Thursday, April 09, 2009

The Loudest Voice Cometh




Please join us for the last Loudest Voice of the semester...and the last Loudest Voice for Professor Katherine Karlin, who leaves LA for Manhattan (Kansas) this summer.

Featuring an array of performers, including:

-Guest poet Gabriela Jauregui, author of Controlled Decay (Akashic, 2008)

-Fiction by Katherine Karlin and Josh Bernstein

-Poetry by Stewart Grace

-Mimicry and theft by Jonathan Hamrick

&&And&&

Buccal Helmholtz resonances by Andrew Allport (accompanied by guitar).
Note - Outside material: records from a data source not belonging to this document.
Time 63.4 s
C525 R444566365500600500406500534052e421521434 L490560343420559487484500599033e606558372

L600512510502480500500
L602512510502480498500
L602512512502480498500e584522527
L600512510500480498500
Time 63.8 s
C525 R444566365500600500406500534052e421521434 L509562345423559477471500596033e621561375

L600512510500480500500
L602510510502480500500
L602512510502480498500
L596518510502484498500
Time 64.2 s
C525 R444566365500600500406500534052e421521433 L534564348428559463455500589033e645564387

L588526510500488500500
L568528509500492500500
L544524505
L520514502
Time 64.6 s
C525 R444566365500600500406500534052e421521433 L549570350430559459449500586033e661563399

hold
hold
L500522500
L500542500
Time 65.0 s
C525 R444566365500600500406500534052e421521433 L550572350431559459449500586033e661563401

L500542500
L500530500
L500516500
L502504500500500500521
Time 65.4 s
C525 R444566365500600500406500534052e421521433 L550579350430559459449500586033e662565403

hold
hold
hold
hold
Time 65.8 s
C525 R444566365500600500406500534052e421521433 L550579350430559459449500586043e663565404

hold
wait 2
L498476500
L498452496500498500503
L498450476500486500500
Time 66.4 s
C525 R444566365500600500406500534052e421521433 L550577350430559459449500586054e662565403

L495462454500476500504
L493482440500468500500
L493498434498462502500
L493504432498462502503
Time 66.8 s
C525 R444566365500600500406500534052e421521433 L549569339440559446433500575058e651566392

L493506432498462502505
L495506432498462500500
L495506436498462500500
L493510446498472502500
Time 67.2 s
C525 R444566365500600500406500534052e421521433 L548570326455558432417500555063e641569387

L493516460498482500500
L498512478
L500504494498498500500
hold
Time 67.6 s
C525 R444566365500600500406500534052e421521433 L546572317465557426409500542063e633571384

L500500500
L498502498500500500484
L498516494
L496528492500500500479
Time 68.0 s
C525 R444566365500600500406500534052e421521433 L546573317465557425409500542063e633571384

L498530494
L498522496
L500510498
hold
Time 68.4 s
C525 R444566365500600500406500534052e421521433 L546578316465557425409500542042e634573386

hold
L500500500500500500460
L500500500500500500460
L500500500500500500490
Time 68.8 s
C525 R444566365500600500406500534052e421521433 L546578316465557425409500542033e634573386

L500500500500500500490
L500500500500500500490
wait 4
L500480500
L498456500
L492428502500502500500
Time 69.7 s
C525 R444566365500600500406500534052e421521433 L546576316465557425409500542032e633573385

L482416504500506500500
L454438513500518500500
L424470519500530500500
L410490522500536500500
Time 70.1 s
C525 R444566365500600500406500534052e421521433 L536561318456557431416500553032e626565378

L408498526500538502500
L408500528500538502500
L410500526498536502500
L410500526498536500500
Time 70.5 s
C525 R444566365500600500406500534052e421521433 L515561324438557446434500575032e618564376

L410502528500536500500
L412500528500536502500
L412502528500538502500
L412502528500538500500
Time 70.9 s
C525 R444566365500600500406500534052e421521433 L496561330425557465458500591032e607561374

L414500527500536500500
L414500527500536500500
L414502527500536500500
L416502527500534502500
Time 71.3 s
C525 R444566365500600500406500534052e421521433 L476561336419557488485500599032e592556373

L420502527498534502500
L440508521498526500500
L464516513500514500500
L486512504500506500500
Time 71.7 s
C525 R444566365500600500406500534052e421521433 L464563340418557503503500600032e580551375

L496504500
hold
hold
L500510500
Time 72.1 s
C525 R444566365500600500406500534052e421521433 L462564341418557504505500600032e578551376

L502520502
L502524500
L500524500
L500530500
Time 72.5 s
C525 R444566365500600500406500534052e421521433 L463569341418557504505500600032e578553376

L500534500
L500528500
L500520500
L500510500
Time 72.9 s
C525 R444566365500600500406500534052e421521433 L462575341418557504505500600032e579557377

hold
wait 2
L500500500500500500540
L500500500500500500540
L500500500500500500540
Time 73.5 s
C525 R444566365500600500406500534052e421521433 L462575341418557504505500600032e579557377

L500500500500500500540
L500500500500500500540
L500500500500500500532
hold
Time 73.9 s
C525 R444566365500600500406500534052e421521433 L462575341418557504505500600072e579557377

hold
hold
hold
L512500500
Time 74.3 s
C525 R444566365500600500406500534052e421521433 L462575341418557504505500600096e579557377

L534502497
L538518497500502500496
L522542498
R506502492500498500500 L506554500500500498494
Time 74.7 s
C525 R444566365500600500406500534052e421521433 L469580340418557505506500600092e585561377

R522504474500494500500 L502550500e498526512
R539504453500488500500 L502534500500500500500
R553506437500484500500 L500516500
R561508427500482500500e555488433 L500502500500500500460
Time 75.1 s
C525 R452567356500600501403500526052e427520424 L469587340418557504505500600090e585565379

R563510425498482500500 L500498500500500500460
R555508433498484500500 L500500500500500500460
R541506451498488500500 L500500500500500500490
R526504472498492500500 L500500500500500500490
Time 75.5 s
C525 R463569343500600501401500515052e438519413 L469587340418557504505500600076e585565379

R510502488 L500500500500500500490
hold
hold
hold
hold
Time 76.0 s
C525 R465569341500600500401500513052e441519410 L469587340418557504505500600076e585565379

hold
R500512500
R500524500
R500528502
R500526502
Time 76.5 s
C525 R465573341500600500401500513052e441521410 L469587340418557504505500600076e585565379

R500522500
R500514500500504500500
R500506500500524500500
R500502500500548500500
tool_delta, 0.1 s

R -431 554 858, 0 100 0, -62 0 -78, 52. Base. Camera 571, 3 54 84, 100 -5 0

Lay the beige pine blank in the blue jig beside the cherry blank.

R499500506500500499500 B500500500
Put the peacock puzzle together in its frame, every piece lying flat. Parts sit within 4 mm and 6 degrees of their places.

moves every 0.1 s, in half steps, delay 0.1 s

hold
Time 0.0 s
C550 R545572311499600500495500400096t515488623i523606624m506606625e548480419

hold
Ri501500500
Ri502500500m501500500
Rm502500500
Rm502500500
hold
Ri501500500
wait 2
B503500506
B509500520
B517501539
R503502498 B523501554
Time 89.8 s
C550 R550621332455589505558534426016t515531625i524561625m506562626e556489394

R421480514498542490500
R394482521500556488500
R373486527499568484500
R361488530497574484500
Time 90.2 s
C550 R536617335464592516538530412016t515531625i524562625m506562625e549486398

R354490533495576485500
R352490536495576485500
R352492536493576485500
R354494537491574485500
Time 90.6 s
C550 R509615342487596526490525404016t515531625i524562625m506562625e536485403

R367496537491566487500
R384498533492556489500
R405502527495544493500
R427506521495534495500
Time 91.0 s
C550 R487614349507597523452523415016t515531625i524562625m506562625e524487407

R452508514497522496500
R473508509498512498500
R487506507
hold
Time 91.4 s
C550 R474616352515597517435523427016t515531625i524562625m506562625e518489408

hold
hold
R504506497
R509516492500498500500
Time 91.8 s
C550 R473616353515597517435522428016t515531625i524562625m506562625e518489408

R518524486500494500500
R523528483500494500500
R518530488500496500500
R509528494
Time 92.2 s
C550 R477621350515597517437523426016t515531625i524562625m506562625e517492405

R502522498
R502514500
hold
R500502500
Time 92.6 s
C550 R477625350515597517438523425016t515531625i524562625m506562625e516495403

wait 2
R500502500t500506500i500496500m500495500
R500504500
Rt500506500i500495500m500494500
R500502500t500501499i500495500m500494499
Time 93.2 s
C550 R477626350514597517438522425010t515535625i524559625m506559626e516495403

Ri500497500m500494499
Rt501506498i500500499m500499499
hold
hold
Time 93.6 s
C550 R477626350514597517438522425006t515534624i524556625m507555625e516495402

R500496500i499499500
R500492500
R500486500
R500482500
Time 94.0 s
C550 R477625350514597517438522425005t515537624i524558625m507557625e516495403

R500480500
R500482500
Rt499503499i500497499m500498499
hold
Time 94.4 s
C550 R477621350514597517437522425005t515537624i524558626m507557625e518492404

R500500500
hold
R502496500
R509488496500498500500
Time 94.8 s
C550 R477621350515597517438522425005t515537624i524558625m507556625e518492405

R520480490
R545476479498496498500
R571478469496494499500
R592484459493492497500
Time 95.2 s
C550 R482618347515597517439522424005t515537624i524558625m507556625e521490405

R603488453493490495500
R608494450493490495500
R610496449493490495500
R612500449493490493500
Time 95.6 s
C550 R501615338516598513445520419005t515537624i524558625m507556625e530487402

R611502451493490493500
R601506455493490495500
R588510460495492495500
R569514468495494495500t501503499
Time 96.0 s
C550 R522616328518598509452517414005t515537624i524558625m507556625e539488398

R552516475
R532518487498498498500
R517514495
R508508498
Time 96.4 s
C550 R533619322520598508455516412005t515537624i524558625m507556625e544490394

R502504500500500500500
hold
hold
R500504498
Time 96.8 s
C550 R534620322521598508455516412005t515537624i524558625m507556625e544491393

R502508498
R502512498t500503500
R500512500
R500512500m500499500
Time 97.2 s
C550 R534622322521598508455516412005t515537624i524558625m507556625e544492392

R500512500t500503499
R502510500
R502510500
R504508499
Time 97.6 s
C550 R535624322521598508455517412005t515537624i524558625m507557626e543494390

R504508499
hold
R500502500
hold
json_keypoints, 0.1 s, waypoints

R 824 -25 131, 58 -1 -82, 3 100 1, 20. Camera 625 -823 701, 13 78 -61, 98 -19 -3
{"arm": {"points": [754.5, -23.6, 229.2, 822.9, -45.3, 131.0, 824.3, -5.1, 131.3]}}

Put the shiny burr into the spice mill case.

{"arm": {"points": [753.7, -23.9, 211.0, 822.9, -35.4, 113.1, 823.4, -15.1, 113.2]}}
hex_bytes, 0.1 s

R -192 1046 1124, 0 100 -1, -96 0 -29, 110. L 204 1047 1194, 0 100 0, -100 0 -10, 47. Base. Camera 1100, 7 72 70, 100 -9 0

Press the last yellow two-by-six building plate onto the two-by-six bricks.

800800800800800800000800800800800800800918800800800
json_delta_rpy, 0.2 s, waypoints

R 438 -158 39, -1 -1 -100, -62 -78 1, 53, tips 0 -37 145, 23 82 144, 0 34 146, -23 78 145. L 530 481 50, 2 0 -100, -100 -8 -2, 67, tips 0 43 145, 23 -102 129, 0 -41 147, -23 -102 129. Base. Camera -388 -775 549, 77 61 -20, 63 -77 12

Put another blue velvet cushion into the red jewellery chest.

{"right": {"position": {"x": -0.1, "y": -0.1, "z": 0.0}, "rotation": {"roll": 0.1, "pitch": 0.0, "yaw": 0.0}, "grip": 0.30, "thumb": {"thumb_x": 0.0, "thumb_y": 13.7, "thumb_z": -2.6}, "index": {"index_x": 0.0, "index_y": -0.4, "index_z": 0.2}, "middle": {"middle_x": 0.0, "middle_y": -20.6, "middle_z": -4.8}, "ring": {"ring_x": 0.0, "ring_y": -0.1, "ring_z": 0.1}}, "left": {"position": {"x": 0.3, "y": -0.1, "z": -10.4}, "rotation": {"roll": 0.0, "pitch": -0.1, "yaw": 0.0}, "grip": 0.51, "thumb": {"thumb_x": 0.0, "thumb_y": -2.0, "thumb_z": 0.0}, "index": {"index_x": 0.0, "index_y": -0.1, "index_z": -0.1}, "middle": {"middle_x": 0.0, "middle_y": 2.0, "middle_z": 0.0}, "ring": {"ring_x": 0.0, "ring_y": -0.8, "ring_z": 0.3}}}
Hosted, as ever, by Bryan Hurt.

Joshua Bernstein
is a second year creative writing Ph.D. at USC. He writes almost exclusively about war, though he also enjoys sex (as a subject). His recent work is forthcoming in The Crab Orchard Review, Armchair General, and the Truth About the Fact: A Journal of Non-Fiction. Some of his prior accolades include a Fulbright Fellowship, the John Gunyon Prize for Non-Fiction, and two Honorable Mentions in The Atlantic’s Student Writing Contest. He’s moving to Israel in a couple months, so this is probably going to be his last reading at the Mountain Bar, sadly—at least for the time-being.


Stewart Grace
has attempted several occupations in an effort to satisfy both his creative and practical interests: from paralegal work to bookbinding, "mannying" to internet marketing. Every year or two he skippers sailboats in fantastic tropical locations and forces a few of his friends to come and be his crew. Next time it could be you. Most consistently, he's been a poet, completing his BA in English and Creative Writing at the University of Virginia in 2005, and currently pursuing his PhD in Literature and Creative Writing at the University of Southern California.


Jonathan Hamrick
has been interested in the idea or concept of "poetry" for a long time, but it is only after learning about the recent avant-garde that he's been able to put some of his ideas into practice. The theme for his eight minutes might perhaps be mimicry and theft.

Gabriela Jauregui
(b. Mexico City, 1979) is the author of Controlled Decay (Akashic Books/Black Goat Press, 2008). She holds an MFA in Creative Writing from UC Riverside and an MA in Comparative Literature from UC Irvine. Her critical and creative work has been published in journals and anthologies in the US, Mexico, and Europe, including, most recently, in New American Writing, The Canadian Review of Comparative Literature, The Afro Hispanic Review and in The Aesthetics of Risk (JRP Ringier, 2008). Gabriela is a Ph.D. candidate in Comparative Literature at USC and a Soros Fellow. She lives and works in Los Angeles and Mexico City.
You can find her on the web at: http://www.gabrielajauregui.net

Katherine Karlin
's fiction has appeared or is forthcoming in The Pushcart Prize, New Stories from the South, ZYZZYVA, One Story, Alaska Quarterly Review and numerous other journals. In the fall of 2009 she begins teaching creative writing at Kansas State University.

Special Musical Guest:

Andrew Allport plays and sings in and around Los Angeles, land of merchandisable dreams. His myspace page is /drewallport. An album, Face to Face, is due sometime next year.